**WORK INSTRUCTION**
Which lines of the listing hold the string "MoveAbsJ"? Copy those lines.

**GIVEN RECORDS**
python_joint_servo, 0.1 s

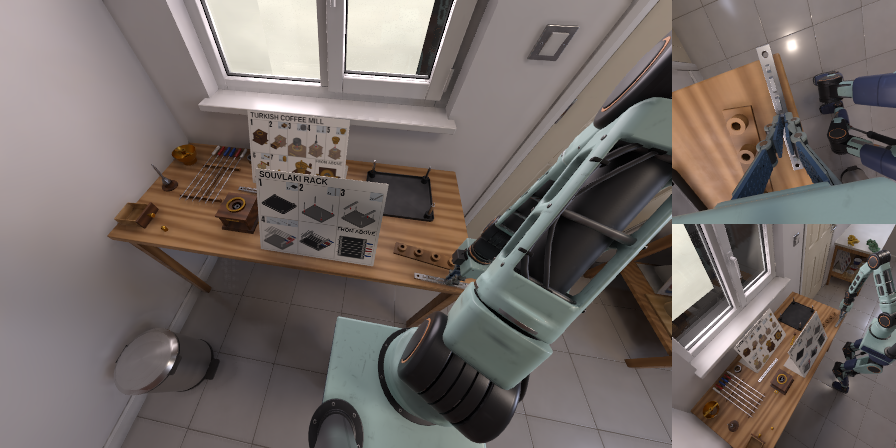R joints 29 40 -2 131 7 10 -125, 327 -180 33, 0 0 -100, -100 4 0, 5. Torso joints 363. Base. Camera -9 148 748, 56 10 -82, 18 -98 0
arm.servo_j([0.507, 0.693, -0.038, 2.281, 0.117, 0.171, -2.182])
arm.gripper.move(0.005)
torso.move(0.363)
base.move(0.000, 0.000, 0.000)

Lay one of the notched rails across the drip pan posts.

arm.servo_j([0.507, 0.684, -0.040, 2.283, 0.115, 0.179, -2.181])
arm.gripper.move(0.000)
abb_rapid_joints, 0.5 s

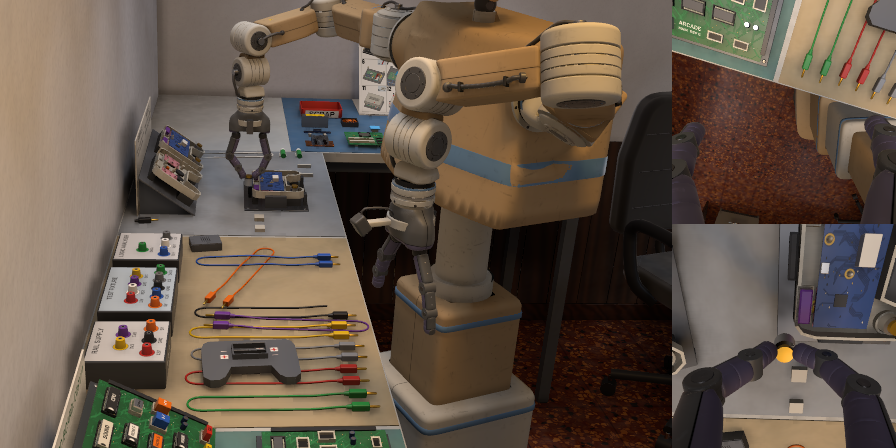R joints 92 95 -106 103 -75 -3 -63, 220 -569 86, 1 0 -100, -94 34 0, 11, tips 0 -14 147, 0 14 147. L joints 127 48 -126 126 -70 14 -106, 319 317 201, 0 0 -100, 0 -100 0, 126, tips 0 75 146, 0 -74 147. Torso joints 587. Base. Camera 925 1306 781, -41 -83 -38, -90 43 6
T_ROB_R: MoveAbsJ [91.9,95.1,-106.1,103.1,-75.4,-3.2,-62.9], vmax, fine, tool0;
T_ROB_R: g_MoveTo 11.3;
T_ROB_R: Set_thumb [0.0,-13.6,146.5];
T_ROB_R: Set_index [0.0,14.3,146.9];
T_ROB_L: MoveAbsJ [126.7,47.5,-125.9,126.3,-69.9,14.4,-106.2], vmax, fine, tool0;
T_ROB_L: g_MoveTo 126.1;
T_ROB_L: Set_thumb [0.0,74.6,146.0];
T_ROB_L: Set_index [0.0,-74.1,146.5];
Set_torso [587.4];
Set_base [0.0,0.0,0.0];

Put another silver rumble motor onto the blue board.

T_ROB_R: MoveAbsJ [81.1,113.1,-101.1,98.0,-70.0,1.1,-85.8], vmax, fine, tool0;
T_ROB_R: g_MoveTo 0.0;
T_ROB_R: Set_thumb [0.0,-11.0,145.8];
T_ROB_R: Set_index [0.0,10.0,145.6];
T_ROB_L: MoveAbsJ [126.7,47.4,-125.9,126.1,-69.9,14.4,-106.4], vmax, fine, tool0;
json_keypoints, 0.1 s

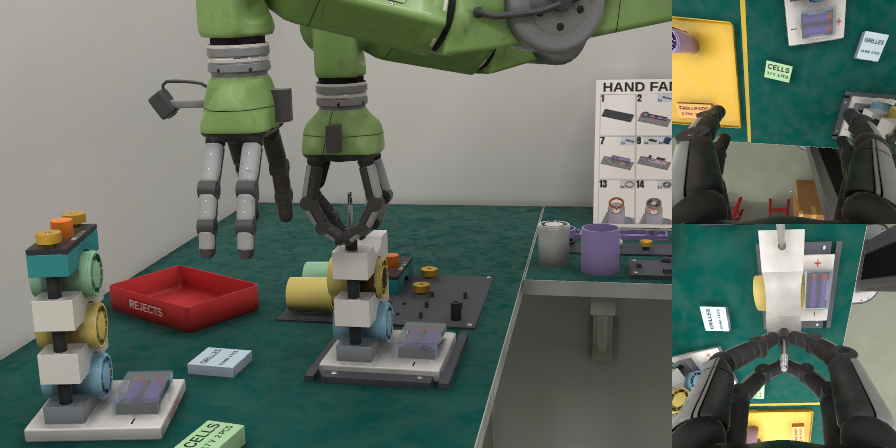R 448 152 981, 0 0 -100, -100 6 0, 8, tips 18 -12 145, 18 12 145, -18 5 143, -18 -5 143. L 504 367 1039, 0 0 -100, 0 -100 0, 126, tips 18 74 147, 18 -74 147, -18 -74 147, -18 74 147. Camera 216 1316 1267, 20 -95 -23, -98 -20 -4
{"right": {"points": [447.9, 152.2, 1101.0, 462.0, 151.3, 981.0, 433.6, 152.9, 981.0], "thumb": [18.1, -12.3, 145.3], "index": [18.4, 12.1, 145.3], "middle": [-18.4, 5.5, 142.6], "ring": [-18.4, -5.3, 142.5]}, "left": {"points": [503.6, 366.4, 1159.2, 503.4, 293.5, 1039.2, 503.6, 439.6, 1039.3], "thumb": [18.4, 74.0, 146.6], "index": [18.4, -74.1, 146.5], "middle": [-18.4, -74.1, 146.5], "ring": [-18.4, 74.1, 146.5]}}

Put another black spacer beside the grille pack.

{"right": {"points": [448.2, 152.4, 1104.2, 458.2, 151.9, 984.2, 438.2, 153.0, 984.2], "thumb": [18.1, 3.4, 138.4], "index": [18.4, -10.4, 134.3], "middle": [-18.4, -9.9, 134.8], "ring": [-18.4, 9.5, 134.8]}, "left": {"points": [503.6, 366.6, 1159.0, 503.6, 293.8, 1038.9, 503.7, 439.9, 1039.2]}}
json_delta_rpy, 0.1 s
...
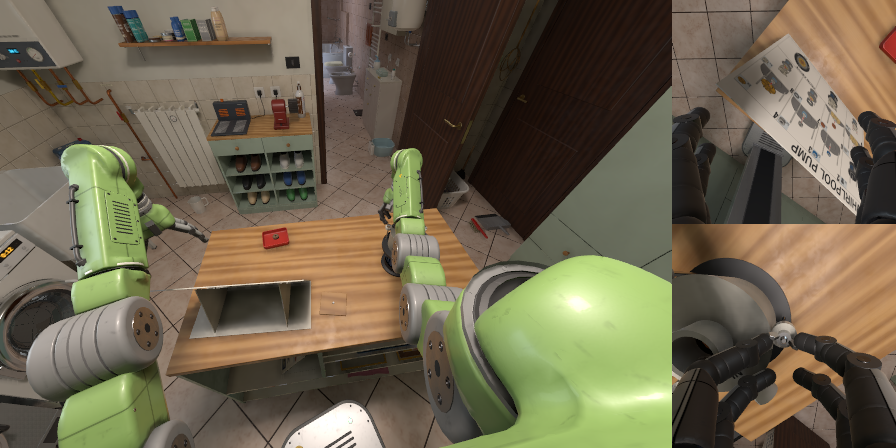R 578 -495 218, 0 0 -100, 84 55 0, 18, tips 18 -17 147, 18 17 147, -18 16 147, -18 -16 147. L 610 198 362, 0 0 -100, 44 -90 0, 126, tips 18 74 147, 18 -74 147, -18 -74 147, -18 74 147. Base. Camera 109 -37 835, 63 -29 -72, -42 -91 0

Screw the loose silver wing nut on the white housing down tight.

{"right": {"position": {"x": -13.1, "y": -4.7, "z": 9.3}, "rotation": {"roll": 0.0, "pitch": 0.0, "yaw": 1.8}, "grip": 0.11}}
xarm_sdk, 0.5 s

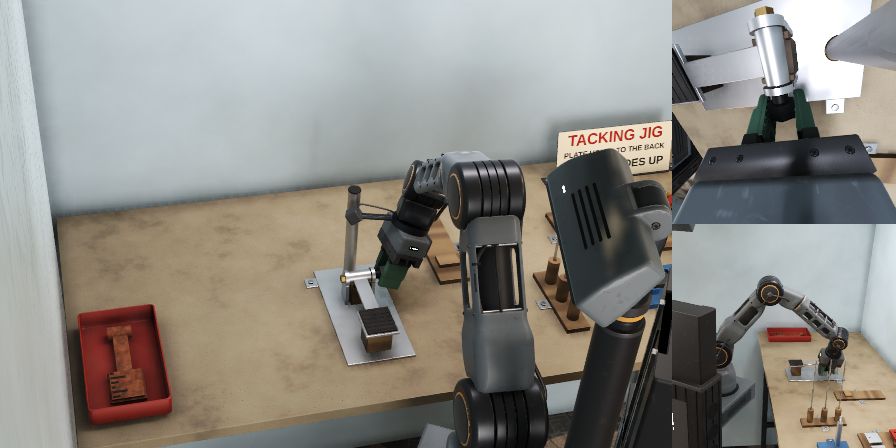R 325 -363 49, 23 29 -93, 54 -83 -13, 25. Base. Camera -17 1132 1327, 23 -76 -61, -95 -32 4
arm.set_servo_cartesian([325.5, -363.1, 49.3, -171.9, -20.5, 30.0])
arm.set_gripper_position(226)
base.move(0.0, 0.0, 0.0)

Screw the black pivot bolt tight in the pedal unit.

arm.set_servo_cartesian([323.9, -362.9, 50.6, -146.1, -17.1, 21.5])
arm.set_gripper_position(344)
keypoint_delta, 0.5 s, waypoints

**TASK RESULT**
T_ROB_R: MoveAbsJ [91.9,95.1,-106.1,103.1,-75.4,-3.2,-62.9], vmax, fine, tool0;
T_ROB_L: MoveAbsJ [126.7,47.5,-125.9,126.3,-69.9,14.4,-106.2], vmax, fine, tool0;
T_ROB_R: MoveAbsJ [81.1,113.1,-101.1,98.0,-70.0,1.1,-85.8], vmax, fine, tool0;
T_ROB_L: MoveAbsJ [126.7,47.4,-125.9,126.1,-69.9,14.4,-106.4], vmax, fine, tool0;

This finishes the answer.